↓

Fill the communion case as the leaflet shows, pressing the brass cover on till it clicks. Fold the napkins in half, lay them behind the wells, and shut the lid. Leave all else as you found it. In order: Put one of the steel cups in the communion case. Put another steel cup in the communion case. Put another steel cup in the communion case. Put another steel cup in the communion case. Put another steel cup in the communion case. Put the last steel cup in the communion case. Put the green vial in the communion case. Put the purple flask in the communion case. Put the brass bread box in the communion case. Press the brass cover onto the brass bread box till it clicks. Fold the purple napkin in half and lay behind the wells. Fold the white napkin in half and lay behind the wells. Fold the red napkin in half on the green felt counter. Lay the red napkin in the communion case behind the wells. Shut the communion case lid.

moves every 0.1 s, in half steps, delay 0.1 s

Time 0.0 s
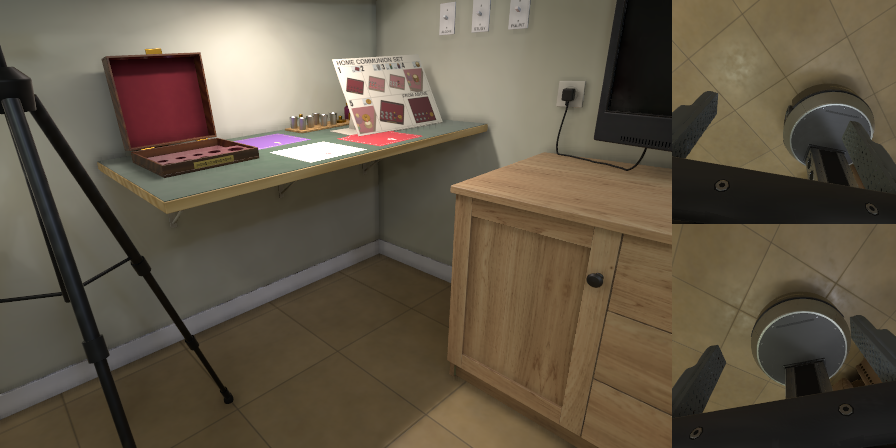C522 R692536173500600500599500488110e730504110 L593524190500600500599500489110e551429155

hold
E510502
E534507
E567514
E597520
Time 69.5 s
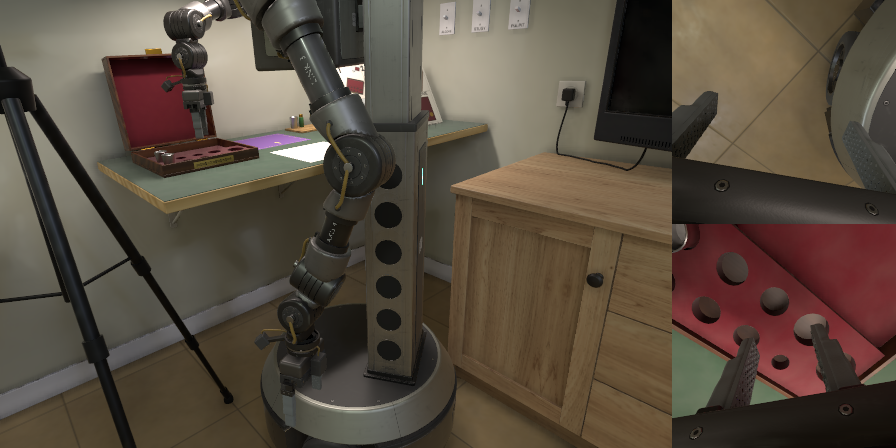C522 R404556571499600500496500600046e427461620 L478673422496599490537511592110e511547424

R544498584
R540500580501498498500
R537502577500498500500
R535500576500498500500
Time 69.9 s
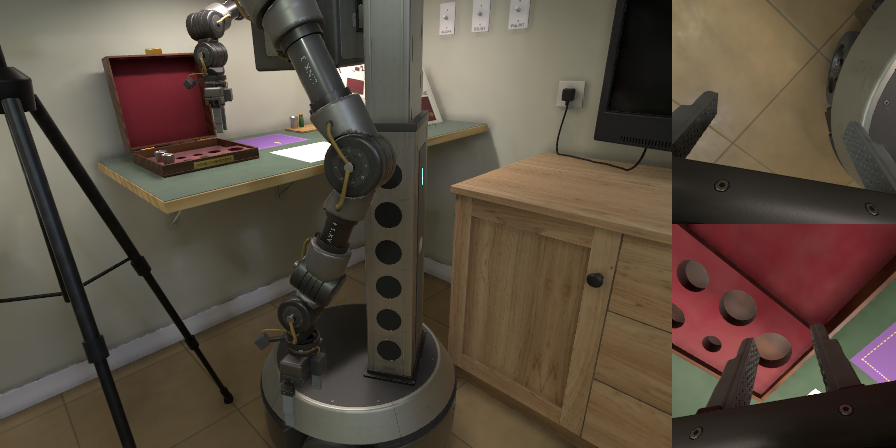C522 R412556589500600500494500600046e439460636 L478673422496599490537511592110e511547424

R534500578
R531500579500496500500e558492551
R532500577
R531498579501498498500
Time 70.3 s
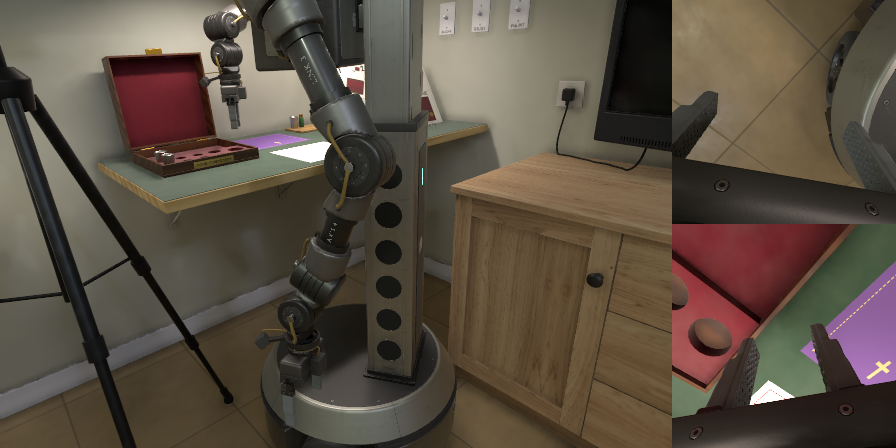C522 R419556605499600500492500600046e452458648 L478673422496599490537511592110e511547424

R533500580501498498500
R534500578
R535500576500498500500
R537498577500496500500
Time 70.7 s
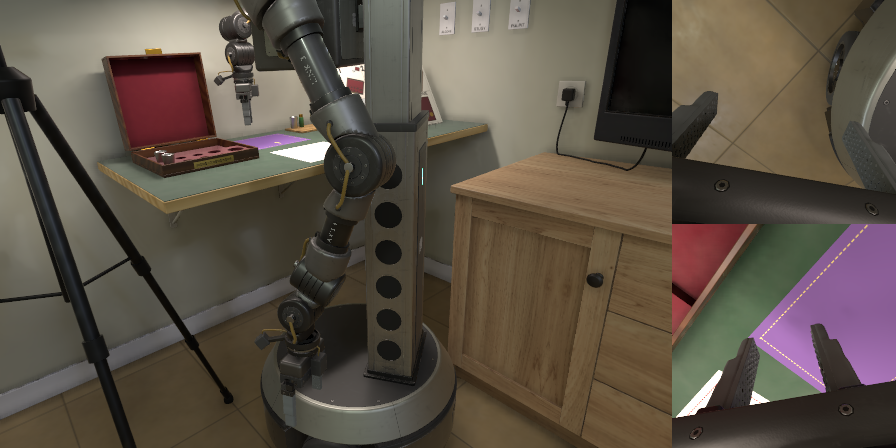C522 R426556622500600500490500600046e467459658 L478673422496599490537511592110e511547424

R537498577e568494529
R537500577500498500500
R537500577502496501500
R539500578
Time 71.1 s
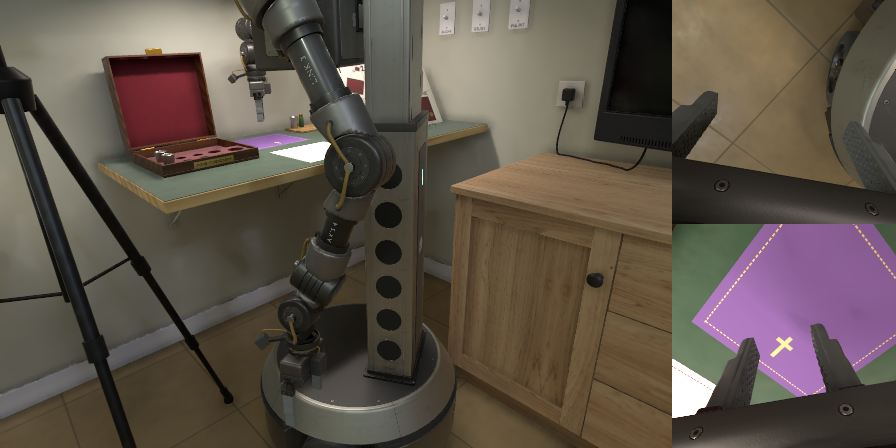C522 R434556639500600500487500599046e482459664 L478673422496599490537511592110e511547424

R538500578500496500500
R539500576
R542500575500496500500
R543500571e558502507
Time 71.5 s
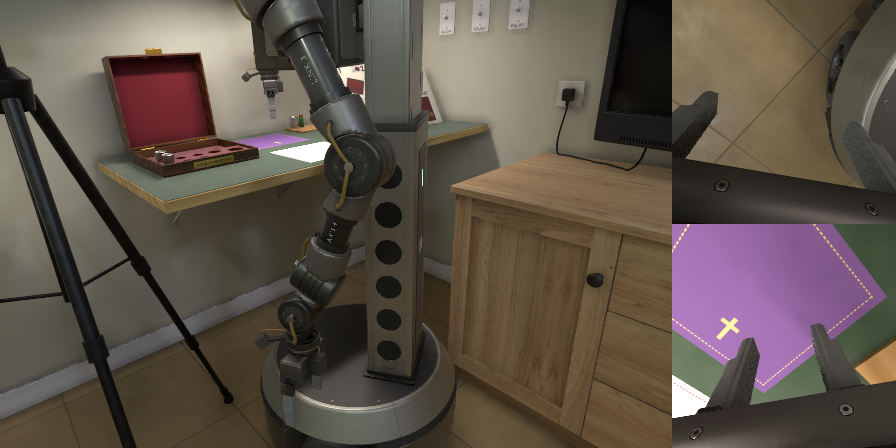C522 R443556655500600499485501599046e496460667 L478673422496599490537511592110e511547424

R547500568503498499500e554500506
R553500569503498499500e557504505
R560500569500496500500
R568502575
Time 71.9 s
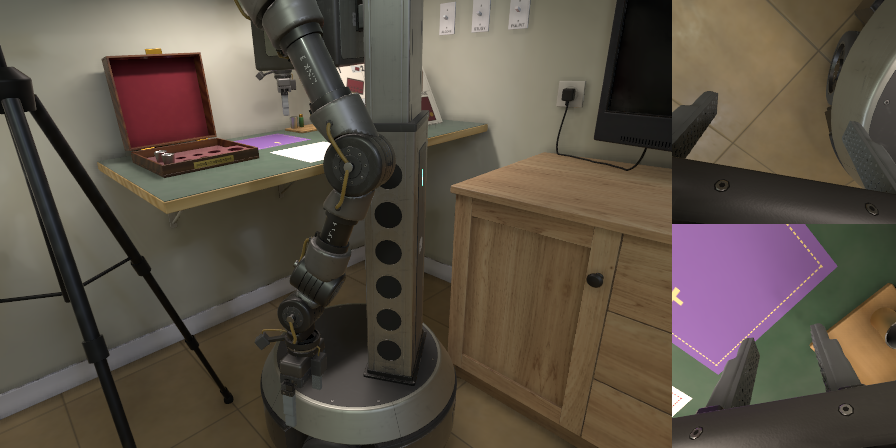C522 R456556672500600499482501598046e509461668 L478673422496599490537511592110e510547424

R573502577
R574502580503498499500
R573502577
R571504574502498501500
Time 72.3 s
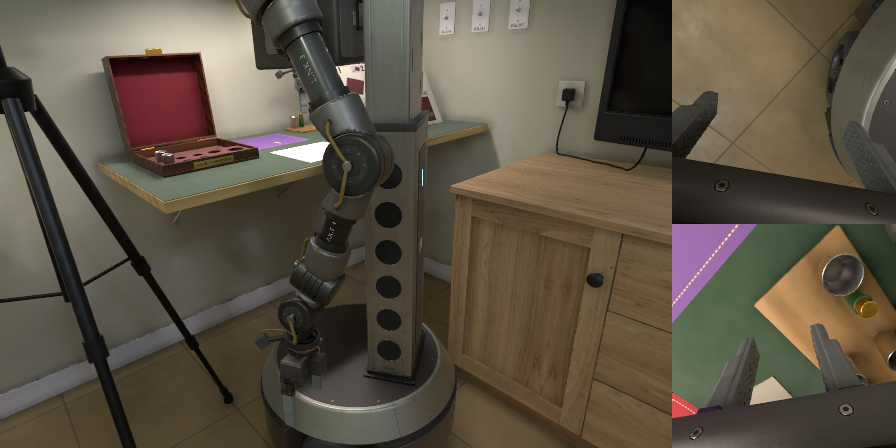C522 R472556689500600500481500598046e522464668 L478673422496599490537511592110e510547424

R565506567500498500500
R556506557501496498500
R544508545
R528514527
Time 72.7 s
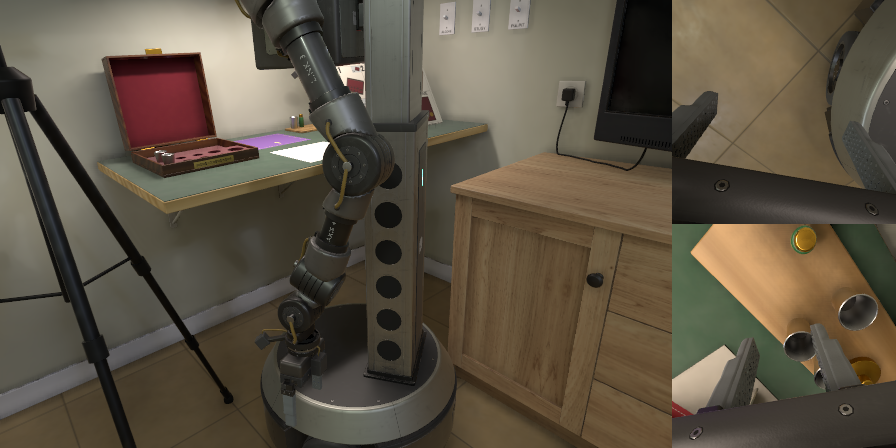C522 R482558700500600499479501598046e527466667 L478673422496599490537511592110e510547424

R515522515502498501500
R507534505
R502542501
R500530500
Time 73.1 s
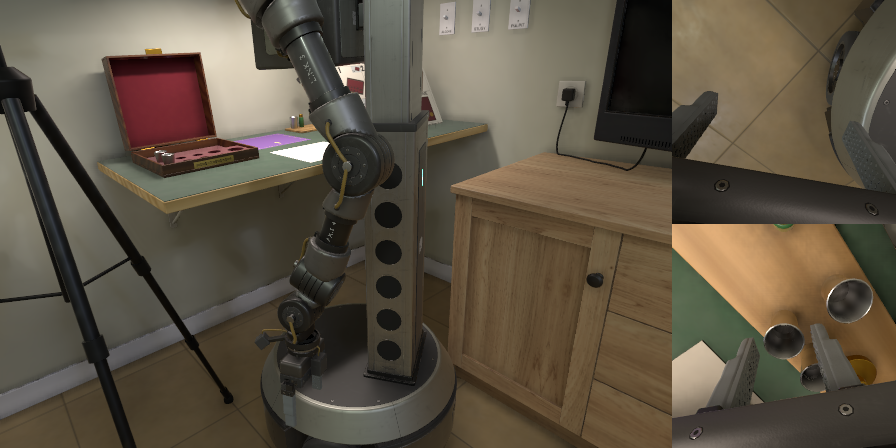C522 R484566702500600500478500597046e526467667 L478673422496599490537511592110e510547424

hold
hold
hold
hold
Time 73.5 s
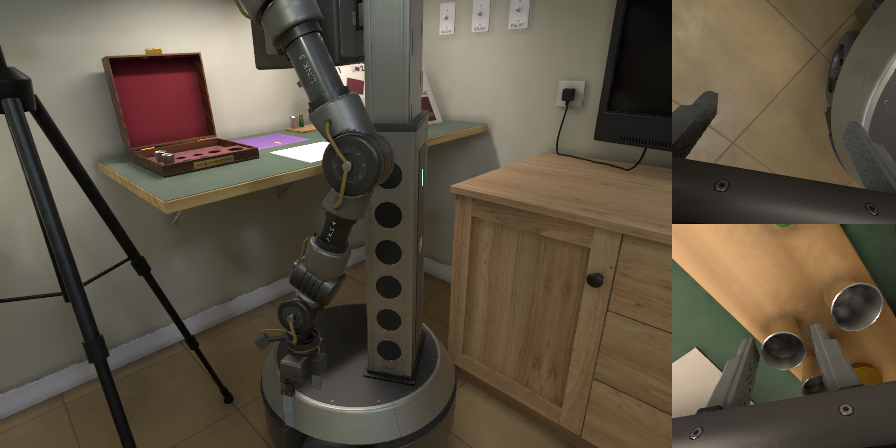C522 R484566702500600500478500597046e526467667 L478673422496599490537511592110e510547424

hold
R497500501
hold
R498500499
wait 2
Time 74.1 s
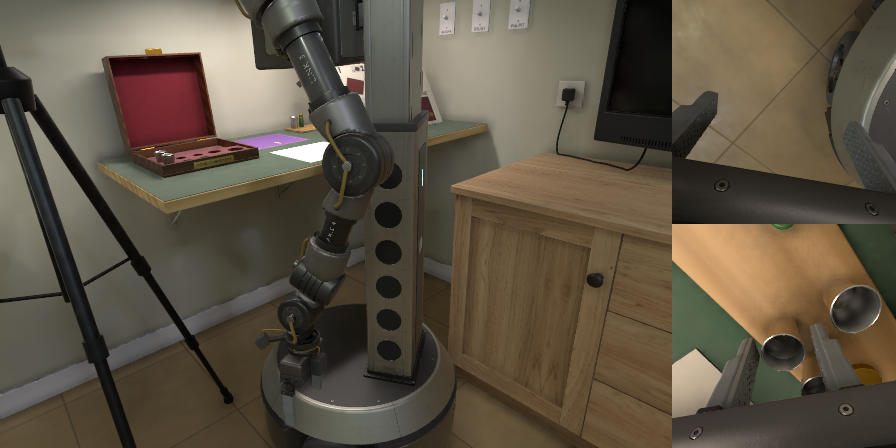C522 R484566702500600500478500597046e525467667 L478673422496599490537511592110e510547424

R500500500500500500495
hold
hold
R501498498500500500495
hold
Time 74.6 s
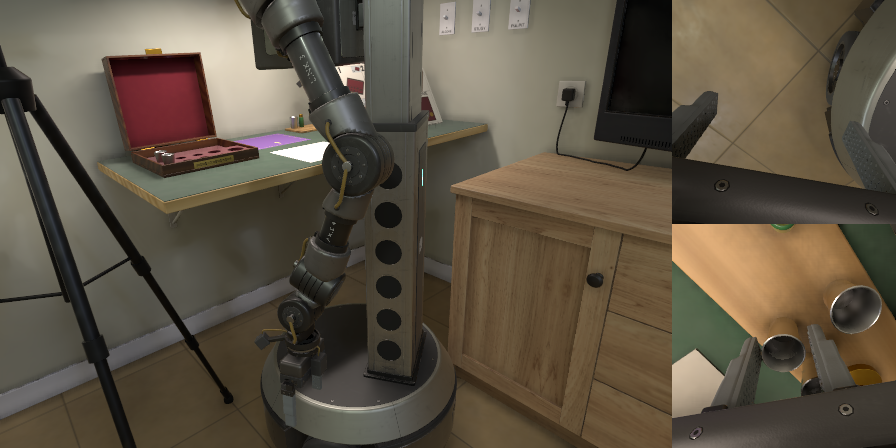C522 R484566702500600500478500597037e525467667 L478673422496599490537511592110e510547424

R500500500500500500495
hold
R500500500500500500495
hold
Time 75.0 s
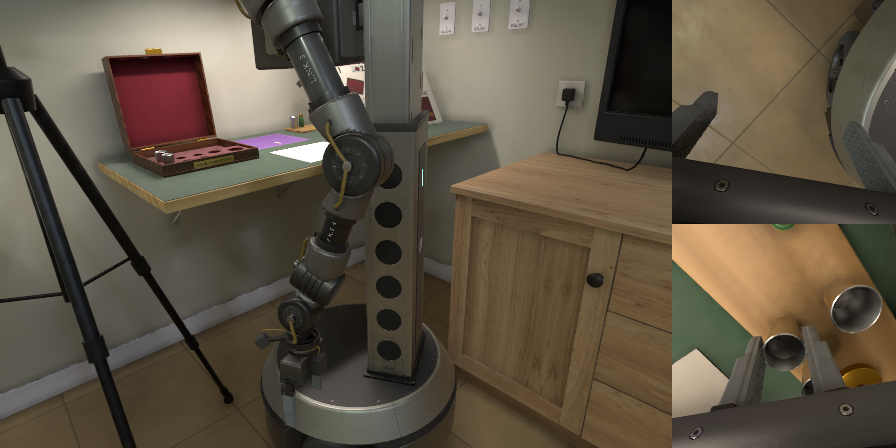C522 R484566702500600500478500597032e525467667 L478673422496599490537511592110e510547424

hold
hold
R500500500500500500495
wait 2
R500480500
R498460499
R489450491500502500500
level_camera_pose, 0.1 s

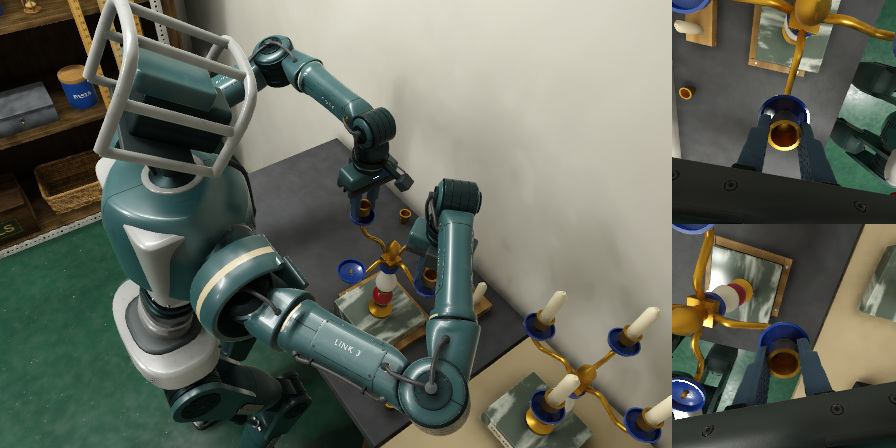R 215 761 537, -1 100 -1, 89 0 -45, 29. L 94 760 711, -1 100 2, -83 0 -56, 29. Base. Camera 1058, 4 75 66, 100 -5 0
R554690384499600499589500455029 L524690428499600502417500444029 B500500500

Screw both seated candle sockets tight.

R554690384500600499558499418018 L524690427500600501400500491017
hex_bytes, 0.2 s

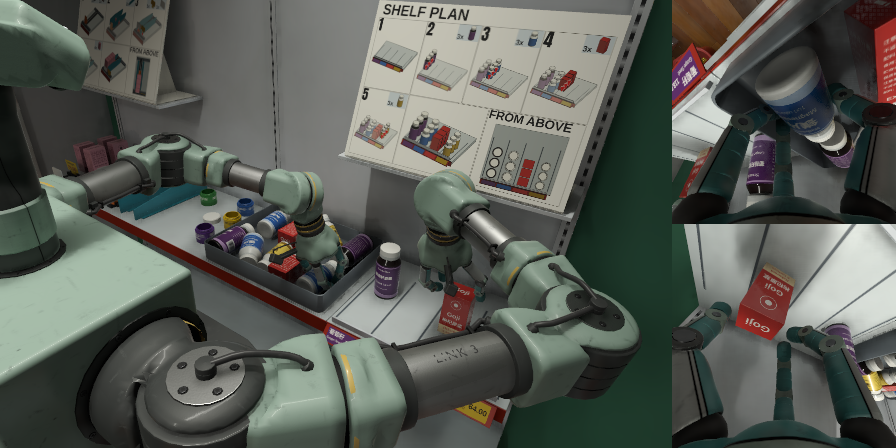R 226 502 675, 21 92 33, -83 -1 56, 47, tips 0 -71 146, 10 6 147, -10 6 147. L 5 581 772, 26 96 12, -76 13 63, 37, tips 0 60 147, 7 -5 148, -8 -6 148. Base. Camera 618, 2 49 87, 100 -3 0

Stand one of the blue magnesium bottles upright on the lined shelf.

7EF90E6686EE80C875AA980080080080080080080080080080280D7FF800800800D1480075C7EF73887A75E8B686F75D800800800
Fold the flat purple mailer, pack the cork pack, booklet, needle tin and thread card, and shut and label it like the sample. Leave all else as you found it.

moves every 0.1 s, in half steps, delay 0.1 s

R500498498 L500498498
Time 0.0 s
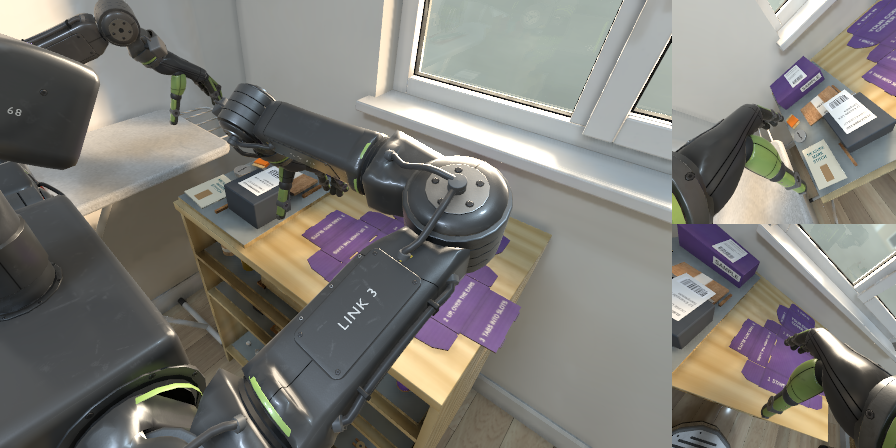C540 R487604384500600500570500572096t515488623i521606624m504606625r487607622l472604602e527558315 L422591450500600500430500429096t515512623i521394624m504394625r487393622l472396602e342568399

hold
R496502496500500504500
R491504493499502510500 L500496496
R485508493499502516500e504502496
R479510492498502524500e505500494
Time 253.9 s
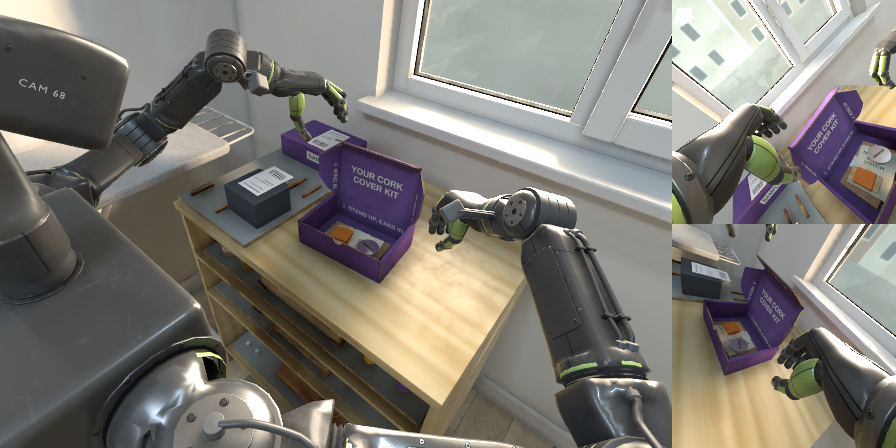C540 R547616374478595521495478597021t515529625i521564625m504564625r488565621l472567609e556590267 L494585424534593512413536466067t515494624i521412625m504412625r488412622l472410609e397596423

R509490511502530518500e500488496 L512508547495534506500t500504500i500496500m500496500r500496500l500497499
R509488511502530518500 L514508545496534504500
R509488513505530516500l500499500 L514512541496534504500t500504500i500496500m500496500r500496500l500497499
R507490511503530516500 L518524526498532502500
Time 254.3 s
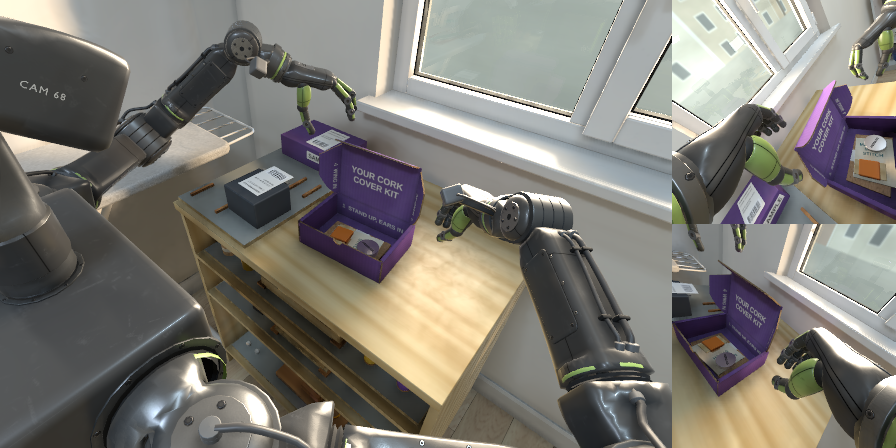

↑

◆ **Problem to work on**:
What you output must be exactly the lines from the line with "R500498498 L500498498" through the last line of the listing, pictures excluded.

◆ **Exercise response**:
R500498498 L500498498
Time 0.0 s
C540 R487604384500600500570500572096t515488623i521606624m504606625r487607622l472604602e527558315 L422591450500600500430500429096t515512623i521394624m504394625r487393622l472396602e342568399

hold
R496502496500500504500
R491504493499502510500 L500496496
R485508493499502516500e504502496
R479510492498502524500e505500494
Time 253.9 s
C540 R547616374478595521495478597021t515529625i521564625m504564625r488565621l472567609e556590267 L494585424534593512413536466067t515494624i521412625m504412625r488412622l472410609e397596423

R509490511502530518500e500488496 L512508547495534506500t500504500i500496500m500496500r500496500l500497499
R509488511502530518500 L514508545496534504500
R509488513505530516500l500499500 L514512541496534504500t500504500i500496500m500496500r500496500l500497499
R507490511503530516500 L518524526498532502500
Time 254.3 s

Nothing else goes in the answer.